Curved power rails only exist in the case where the final direction is towards the east (with the powered rail appearing in the north-south orientation), or in a T-junction where one path faces east along a north/south track. It is possible to make a one-way curved railway using power rails, but not a bi-directional one.

When placing rails, regular rails prefer to curve towards the powered rail.

A cart traveling on a powered rail that collides with an object (wall, single block, player, other cart) will reverse direction. It will not reverse direction if it collides with a translucent block, such as slabs or glass. If a track including powered rails is bordered by blocks acting as "buffers", the cart will indefinitely continue back and forth along the track. Having carts interact with each other on a short track designed this way can be used to chain multiple carts together as a "train". Once aligned, they will all move together at relatively the same speed.

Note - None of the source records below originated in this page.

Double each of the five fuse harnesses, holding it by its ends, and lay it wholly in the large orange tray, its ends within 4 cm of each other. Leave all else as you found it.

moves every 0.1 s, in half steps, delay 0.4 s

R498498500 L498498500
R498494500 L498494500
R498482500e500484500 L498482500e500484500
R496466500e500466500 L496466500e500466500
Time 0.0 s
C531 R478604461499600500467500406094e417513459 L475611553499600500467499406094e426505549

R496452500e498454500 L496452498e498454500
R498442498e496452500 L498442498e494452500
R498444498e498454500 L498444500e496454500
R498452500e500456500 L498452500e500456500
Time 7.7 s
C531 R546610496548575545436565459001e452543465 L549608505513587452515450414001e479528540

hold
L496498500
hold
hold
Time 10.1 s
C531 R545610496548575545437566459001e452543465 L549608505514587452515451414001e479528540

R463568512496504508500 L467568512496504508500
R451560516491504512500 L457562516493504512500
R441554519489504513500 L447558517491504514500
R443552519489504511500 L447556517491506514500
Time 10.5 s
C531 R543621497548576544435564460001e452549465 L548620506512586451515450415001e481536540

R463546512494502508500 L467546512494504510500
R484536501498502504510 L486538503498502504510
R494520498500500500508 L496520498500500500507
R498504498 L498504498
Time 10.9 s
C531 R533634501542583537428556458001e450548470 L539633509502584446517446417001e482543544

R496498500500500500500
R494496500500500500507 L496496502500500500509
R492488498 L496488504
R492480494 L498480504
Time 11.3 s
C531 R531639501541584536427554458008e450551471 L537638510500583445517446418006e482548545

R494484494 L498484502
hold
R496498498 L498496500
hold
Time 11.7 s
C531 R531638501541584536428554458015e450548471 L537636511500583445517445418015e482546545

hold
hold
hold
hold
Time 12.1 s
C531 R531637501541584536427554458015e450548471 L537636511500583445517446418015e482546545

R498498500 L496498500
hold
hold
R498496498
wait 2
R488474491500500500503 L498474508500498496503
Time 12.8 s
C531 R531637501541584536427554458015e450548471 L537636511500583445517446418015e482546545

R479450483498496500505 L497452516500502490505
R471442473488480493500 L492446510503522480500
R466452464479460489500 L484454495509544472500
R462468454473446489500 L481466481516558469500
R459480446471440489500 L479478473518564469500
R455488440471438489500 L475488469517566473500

How far the charge passes down adjacent rails is independent of the length of redstone wire. Even if the rails are connected to a redstone torch by 15 blocks of redstone dust, the 8 adjacent rails will still be powered normally despite the fact that they would be out of range for the torch.

Trivia

  • For comparison of speeds, walking speed is about 4 m/s, thus using powered rail to speed up will almost double your traveling speed.
  • Powered rails will always show as powered in the inventory even if destroyed and collected while it was unpowered.
  • A redstone torch or any other power supply will only power a powered rail for 9 blocks, unlike the 15-block range of regular redstone.